Ted's current research agenda examines the forces that shape the economic, cultural, and social characteristics of communities over the short and long run. A central theme is how past shocks — such as wars, large-scale infrastructure investments and disinvestments, economic disruptions — can leave persistent legacies on local economies that in some cases can last generations. His recent work has shown that the large-scale mid-twentieth century rail cuts in Britain caused lasting declines in local population, employment, and skills (Gibbons, Heblich, and Pinchbeck, 2024, Journal of Urban Economics). A second study with Carozzi and Repetto traces how the memorialisation of WWI sacrifice led communities to develop greater civic and social capital in subsequent generations (forthcoming, American Economic Journal: Applied Economics). Finally, a related working paper shows how a lost generation of young and skilled workers led to a persistent decline in innovation at very local scales that spanned over 70 years.

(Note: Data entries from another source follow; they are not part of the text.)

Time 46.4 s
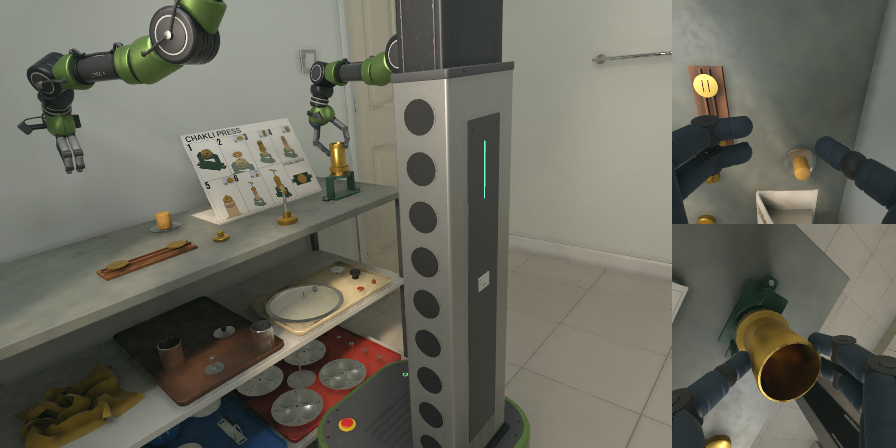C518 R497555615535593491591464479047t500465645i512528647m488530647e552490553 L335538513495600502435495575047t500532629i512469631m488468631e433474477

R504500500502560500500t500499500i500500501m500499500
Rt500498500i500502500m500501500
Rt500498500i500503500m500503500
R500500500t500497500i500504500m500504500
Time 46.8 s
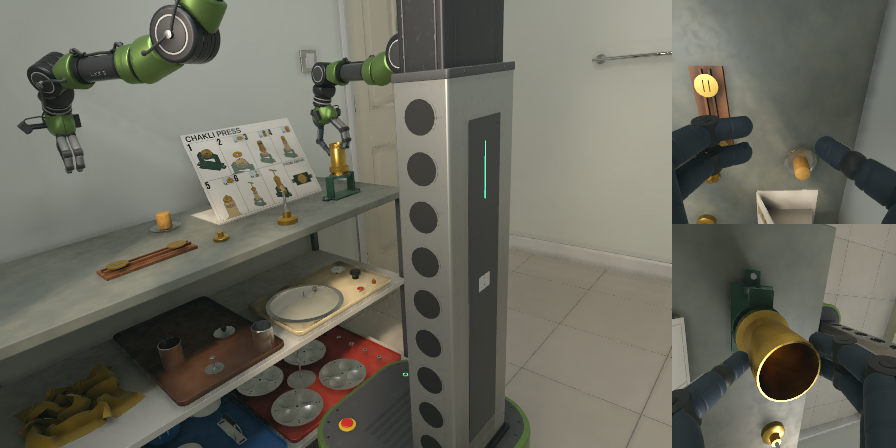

Building on these foundations, Ted has embarked on a new programme of research that broadens his earlier work to focus on questions of culture and morality. Moral values are a cornerstone of how societies operate and function, yet surprisingly little is known about how they have evolved over recent history. Recent polarisation over immigration, redistribution, and environmental protection challenges the widespread view that humans are progressively expanding their circle of moral concern. Drawing on Large Language Models and historical big data, Ted's work is building a unique evidence base to measure and track moral values in Britain across distinct domains of social life — including charitable activity, local news, parliamentary speeches, and public policy — over 125 years. This infrastructure will then be used to quasi-experimentally test foundational social science theories about how moral values are shaped by historical shocks, political leadership, and exposure to out-groups.
A parallel strand of Ted's research examines how housing markets, property taxation, and housing policy shape individual and community welfare. Work on leasehold property markets provides some of the first rigorous estimates of the long-run discount rates households apply to future costs and benefits (Bracke, Pinchbeck, and Wyatt, 2017, Economic Journal), findings directly relevant to the appraisal of long-horizon public policies. A study of property tax variation generates further evidence on household discounting behaviour and its implications for policy design (Koster and Pinchbeck, 2022, American Economic Journal: Economic Policy). His most recent work examines the welfare effects of the privatisation of UK social housing though the Right to Buy, generating new evidence on the welfare costs of in-kind transfers relative to unconstrained alternatives (Koster and Pinchbeck, R&R, American Economic Journal: Economic Policy).
Methodologically, Ted's research draws on causal econometrics, spatial data science (GIS), and, increasingly, natural language processing and Large Language Models applied to large historical textual corpora. He is an Affiliate of the Institute for Data Science and AI at Birmingham and co-leads the Trade, Environment, Development and Energy (TEDE) Research Group.